I see that beginner traders are always confused about long and short, so I want to clearly explain how these two orders work and why they are important in trading.



Let's start with a real example. Suppose you see the news and learn that PEAR stocks are performing well this year. You think the stock price will go up. You decide to buy 100 shares at $350 each, paying $35,000. This is opening a long position because you expect the price to rise. When the price increases to $400, you sell and make a $5,000 profit. Buying low—selling high—that's it.

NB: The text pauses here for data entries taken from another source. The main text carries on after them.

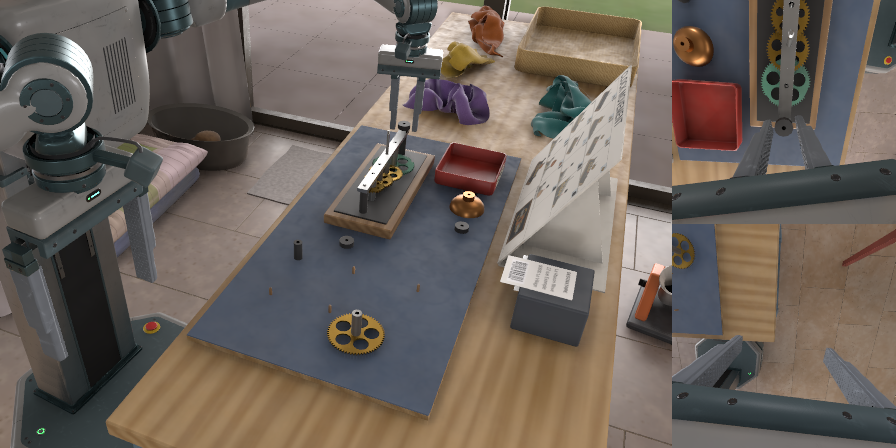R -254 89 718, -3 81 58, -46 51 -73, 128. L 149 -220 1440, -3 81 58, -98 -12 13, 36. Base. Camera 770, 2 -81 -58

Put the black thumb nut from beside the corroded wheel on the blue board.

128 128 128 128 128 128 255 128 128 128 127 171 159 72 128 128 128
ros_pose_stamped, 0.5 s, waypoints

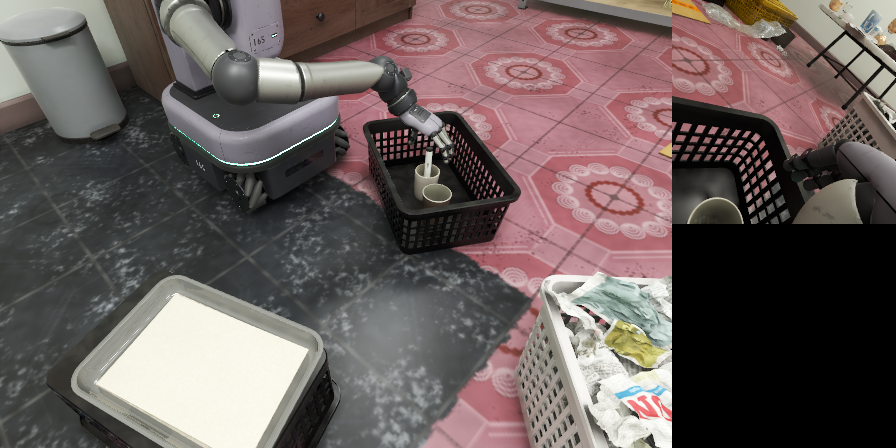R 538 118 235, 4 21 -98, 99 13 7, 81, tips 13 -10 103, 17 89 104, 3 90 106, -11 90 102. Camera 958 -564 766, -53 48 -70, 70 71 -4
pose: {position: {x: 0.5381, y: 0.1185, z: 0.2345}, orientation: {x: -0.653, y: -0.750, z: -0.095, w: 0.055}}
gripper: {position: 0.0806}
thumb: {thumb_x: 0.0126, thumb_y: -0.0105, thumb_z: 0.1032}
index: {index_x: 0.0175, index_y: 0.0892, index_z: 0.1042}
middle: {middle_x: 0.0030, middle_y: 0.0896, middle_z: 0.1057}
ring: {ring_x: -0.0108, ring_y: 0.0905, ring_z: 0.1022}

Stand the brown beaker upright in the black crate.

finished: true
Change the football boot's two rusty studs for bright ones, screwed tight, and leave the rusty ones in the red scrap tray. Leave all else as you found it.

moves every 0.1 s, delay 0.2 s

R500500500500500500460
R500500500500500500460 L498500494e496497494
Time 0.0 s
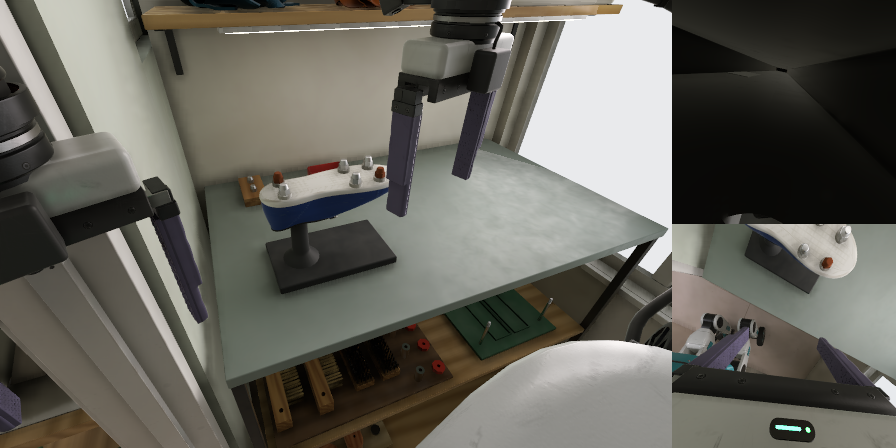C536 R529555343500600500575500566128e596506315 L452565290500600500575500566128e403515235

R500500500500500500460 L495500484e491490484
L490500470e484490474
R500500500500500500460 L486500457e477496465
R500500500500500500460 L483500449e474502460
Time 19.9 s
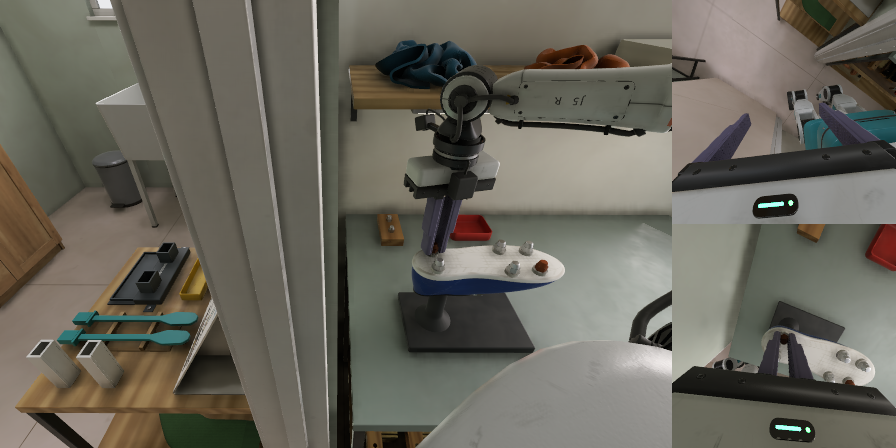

But if you think the opposite, for example, you hear that ORANGE company has problems. You believe the stock will fall. This is when you can use a short position. You borrow shares from a broker and sell them at $350, receiving $35,000. When the price drops to $300, you buy back at the lower price, spending $30,000, and close the position with a $5,000 profit. Same idea—sell high, buy back low—that's short selling.

The fundamental difference is that with a long position, you profit from rising prices, while with a short position, you profit from falling prices. Not all instruments allow short selling; only tools like CFDs, derivatives, or TFEX enable full long and short strategies.

Why is this important? Because if you understand long and short well, you don't have to wait for a bullish market to make profits. You can also profit from a bearish market. Using less capital and leverage, you can still aim for good returns. Just need to understand the risks clearly and manage your positions well.